The sky up there moves quietly breathing on, until its sun bursts free.
Towards the day
If you ever find yourself alone
Now, in the lower field, you’ll hear
The daring pheasant walk and
And Church bell softly ring the quarter hour
*And see my washing line
Here
on top of the hill
The road moves fast
The cars and Lorries rush
And here their unnoticed brilliant horizon
Is mine
All mine
And yours
When you decide to meet me
By the power lines
Gill McGrath
Meandering merciful morning.
The precious jewel in the East follows the sulphur Moon,
sphere of sumptuous dark sky bliss.
And then the long silent Night.
The slumber time world of wondrous vistas
in excursions exquisite.
The peaceful patient Night.
In which eyes of mine animated, alert, awake, amazed
follow Stars across Solstice Skies of turquoise Twilight.
Mark Spicer
Thank you Mark for this wonderful poem about the morning chasing the moon and straight into the night…I have taken your poem from the comments below where you put it and I put it here.. Its so like the moon which dips and hides some nights just as the sun does not rise or fall to order……..thanks Mark .Thanks also Mark for words I picked up along the way: *(Meet me by the pole where a cheeky angel spreads her wings against the Azure blue!) and then I heard the song ( laundry) and I put the washing line in up there.
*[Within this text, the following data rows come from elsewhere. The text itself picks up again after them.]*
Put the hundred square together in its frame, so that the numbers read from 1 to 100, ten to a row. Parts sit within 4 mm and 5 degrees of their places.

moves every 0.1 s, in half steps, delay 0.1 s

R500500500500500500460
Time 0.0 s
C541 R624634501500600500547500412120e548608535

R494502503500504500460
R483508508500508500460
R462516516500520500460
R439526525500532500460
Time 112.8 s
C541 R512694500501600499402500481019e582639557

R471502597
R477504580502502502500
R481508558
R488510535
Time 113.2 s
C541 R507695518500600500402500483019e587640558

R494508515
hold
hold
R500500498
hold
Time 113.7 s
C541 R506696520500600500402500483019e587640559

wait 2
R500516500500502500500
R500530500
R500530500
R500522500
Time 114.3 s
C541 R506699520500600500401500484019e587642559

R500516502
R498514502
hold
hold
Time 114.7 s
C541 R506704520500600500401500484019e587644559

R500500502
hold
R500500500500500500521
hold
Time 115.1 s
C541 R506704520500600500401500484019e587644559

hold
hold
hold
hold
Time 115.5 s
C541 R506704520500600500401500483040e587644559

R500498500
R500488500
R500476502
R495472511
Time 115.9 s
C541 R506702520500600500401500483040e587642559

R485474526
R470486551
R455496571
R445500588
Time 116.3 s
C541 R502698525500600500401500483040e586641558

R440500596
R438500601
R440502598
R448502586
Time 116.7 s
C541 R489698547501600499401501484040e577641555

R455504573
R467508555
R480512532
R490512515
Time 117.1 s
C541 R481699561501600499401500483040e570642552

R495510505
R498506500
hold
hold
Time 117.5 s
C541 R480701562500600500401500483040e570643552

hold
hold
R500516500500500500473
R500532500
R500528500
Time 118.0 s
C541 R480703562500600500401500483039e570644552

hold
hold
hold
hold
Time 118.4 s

Below: LINKS TO EVERY OTHER POEM I managed to write during National Poetry Writing Month 2014 mostly short and often just titles to pictures. They are gathered below as links Hovering and pressing a link should reveal a title and take you to the original
poem for days 1,2,3,4
Day 10 Day 11 Day 12 Day 13 Day 14
Day 15 Day 16 Day 17 Day 18 Day 19
Day 20 Day 21 Day 22 Day 23 Day 24
Day 25 Day 26 Day 27 Day 28 Day 29 Day 30
Excellent Gill, it reads almost like a stream of consciousness, like you just wrote it down quickly as if you were reliving it. I felt a sense of urgency in it at the beginning in the sense of needing to get to the good spot to be able to see the sunrise. It is something I have done many times myself, once, about two years ago I saw the sky and knew that it would be a spectacular sunrise, so I went outside with my camera and a cup of coffee, I only intended to go to the end of the street for a better view and then 3 hours later after forest, deer, the duck pond and squirrels I finally made it back home with my empty coffee cup and over 300 pics.
Also in your poem I love this line “Past the locked gate, and bad tempered brambles”, especially the locked gate bit, I love the simplicity in it and the fact that it very much contrasts with the spectacular sunrise.
You’ve actually given me an idea now also, because I wrote a sort of similar poem to yours but I would never publish it as a normal post, but putting it on a separate page as you have done does seem like a possibility, and even to have the page as a “stream of consciousness” page which can be added to. I’ll need to type it out first, which considering the fact that it is by far the longest poem I have ever written, will be no easy task.
Now also because of your poem and that line “Past the locked gate, and bad tempered brambles”, I am singing a certain song in my head, Squeeze “Tempted” because it has a line “Past the church and the steeple, the laundry on the hill.” So now I’m off to listen to it…
Thank you for letting me tag along with you on your morning jaunt, it was most agreeable and rather wonderful.